O antigo director-geral da Saúde Constantino Sakellarides valida a estratégia de comunicação das autoridades de saúde portuguesas sobre o novo coronavírus. Ouvido no programa "Da Capa à Contracapa" da Renascença, em parceria com a Fundação Francisco Manuel dos Santos, Sakellarides defende não há "informação a mais" sobre casos suspeitos que não se confirmam.
"Pelo contrário. Aquela informação constante e diária, que nesta altura é negativa mas pode tornar-se positiva, é absolutamente necessária. Não há nenhum exagero. É exactamente o que tem de se fazer. Ao fazer isso, as pessoas sabem que têm informação no momento e precisa", sustenta o professor catedrático de Saúde Pública.
Considerado um dos quadros mais experientes do sector em Portugal, Sakellarides defende que a Direcção Geral de Saúde tem seguido as prioridades correctas nesta crise.
"A primeira prioridade é preparar para conter os casos importados. Estamos preparados para tentar conter a transmissão dos vírus importados que eventualmente venha a acontecer. Qual é o risco anunciado pela OMS? Temos quatro grandes exportadores de vírus [China, Coreia do Sul, Irão e Itália]. Se esse número duplicar, o número de importações é potencialmente maior e a contenção é mais difícil", admite Sakellarides que ao longo da sua longa carreira trabalhou também como consultor da Organização Mundial de Saúde.
Vírus na comunidade colocará sistema em tensão
O professor catedrático de Saúde Pública louva o esforço da Direcção-Geral de Saúde na coordenação desta operação, apesar das limitações de meios humanos. "Quando durante dez anos a Direccção-Geral de Saúde perdeu recursos importantes, ninguém se lembrou disso", acentua Sakellarides que admite que caso o vírus comece a circular na comunidade "naturalmente qualquer sistema de saúde vai entrar em tensão".
Para outro interveniente no debate, o gestor hospitalar José Mendes Ribeiro, a taxa de letalidade deste vírus é "razoavelmente gerível dentro da experiência que temos de outras doenças", dando o exemplo do risco superior de morte por pneumonia em Portugal.
Para este economista, responsável pela proposta de reforma hospitalar pedida pelo então ministro Paulo Macedo no governo PSD/CDS , os casos de esperas excessivas em ambulâncias noticiados no início desta crise fazem parte de uma fase ultrapassada da resposta. "Aquilo que está no terreno parece-me sensato para prevenir algo de que não temos bem a dimensão", afirma José Mendes Ribeiro no programa "Da Capa à Contracapa".
Num plano pedagógico, Sakellarides apela ao recurso à Linha SNS24 (808 24 24 24) em caso de situação suspeita de Covid-19 para melhor orientação e salvaguarda da comunidade.
"Se for directamente ao centro de saúde e ao hospital não ganho nada com isso.

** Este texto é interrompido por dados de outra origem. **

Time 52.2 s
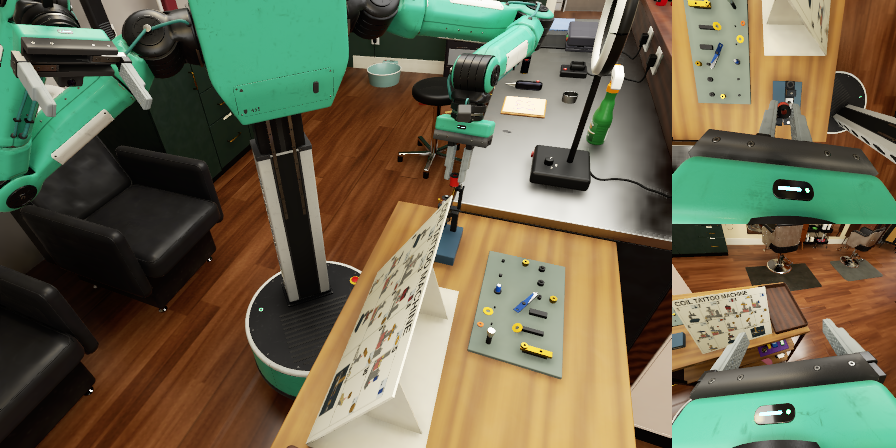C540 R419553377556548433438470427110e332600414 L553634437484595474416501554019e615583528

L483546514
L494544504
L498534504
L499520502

Sou atendido mais tarde, exponho os meus concidadãos e não protejo os médicos e enfermeiros do serviço de saúde. Se for pela linha, sou atendido mais cedo, não exponho ninguém e os profissionais que me vão receber sabem quem eu sou e podem preparar-se para me tratar bem, sem se exporem excessivamente", explica o professor jubilado da Escola de Saúde Pública.

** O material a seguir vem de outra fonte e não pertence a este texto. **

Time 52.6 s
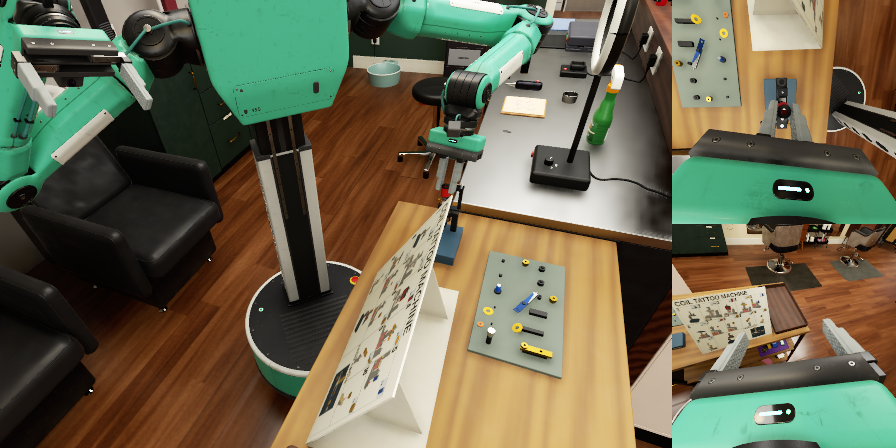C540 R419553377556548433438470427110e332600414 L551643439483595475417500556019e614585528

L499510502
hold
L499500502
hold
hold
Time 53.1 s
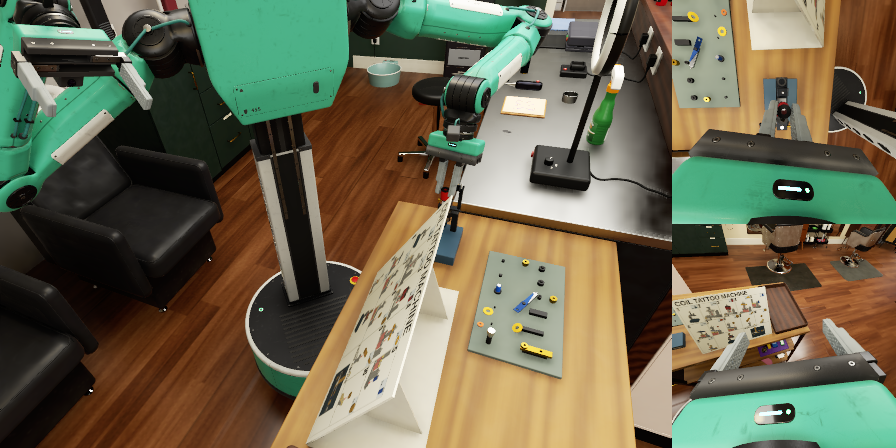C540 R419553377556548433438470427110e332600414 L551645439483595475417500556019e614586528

Na análise dos focos de exportação do novo vírus, o especialista português sublinha que Itália falhou a fase de contenção e por isso em poucos dias o número de casos passou de 17 para 600.
Prioridade ao combate às notícias falsas
O perito em Saúde Pública considera que têm sido veiculadas informações "pouco sensatas" no plano internacional que prejudicam a transmissão de mensagens credíveis da própria OMS. Sakellarides refere-se em particular às palavras do médico canadiano que liderou uma delegação da OMS à China. Bruce Aylward afirmou que "o mundo não está preparado" para este surto, elogiando a resposta chinesa.
"Não o deve dizer. São afirmações que fazem manchetes, são bombásticas, mas disfuncionais. A gravidade é que essa não é a posição da Organização Mundial da Saúde", sublinha o professor jubilado de Saúde Pública que lembra que a OMS montou um sistema de combate às notícias falsas "porque aprendeu que se não controlarmos de forma competitiva a informação que circula nas redes sociais perdemos a batalha da comunicação".
Ambos os convidados do "Da Capa à Contracapa" sublinham a importância do Digital na resposta a esta crise, incluindo um incremento da telemedicina e a adopção de teletrabalho para minimizar impactos económicos negativos.